Add a comment documenting the current expected use of the function.
---
llvm/lib/Target/AMDGPU/SIInstrInfo.cpp | 14 +-
llvm/lib/Target/AMDGPU/SIInstrInfo.h | 8 +
.../CodeGen/AMDGPU/insert-skips-gfx10.mir | 30 ++
.../CodeGen/AMDGPU/insert-skips-gfx12.mir | 308 ++++++++++++++++++
4 files changed, 359 insertions(+), 1 deletion(-)
diff --git a/llvm/lib/Target/AMDGPU/SIInstrInfo.cpp b/llvm/lib/Target/AMDGPU/SIInstrInfo.cpp
index cc1b9ac0c9ecda..a2cb3834643227 100644
--- a/llvm/lib/Target/AMDGPU/SIInstrInfo.cpp
+++ b/llvm/lib/Target/AMDGPU/SIInstrInfo.cpp
@@ -4118,6 +4118,13 @@ bool SIInstrInfo::modifiesModeRegister(const MachineInstr &MI) {
}
bool SIInstrInfo::hasUnwantedEffectsWhenEXECEmpty(const MachineInstr &MI) const {
+ // This function is used to determine if an instruction can be safely
+ // executed under EXECZ without hardware error, indeterminate results,
+ // and/or visible effects on future vector execution or outside the shader.

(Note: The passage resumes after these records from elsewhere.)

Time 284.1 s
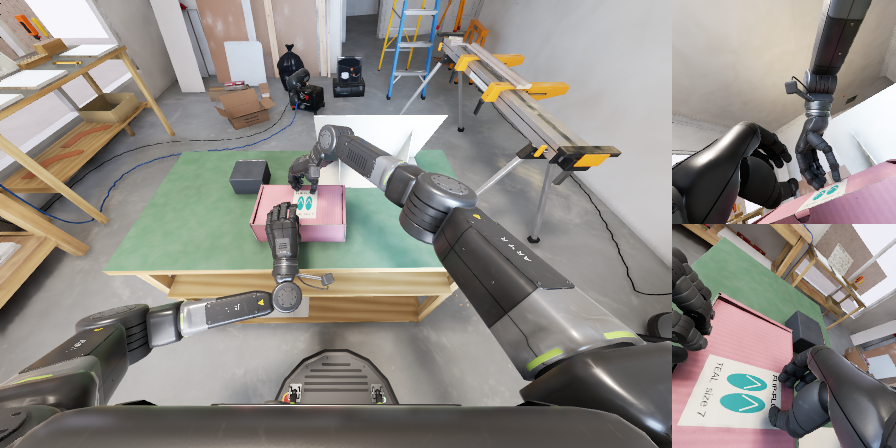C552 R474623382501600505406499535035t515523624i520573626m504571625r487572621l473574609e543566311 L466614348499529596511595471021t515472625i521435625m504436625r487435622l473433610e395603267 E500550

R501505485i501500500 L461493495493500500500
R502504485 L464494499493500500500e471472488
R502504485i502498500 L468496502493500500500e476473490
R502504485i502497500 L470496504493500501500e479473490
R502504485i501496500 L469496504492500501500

+ // Note: as of 2024 the only use of this is SIPreEmitPeephole where it is
+ // used in removing branches over short EXECZ sequences.
+ // As such it embeds certain assumptions which may not apply in every case
+ // of EXECZ execution.
unsigned Opcode = MI.getOpcode();
if (MI.mayStore() && isSMRD(MI))
@@ -4136,12 +4143,17 @@ bool SIInstrInfo::hasUnwantedEffectsWhenEXECEmpty(const MachineInstr &MI) const
if (Opcode == AMDGPU::S_SENDMSG || Opcode == AMDGPU::S_SENDMSGHALT ||
isEXP(Opcode) ||
Opcode == AMDGPU::DS_ORDERED_COUNT || Opcode == AMDGPU::S_TRAP ||
- Opcode == AMDGPU::DS_GWS_INIT || Opcode == AMDGPU::DS_GWS_BARRIER)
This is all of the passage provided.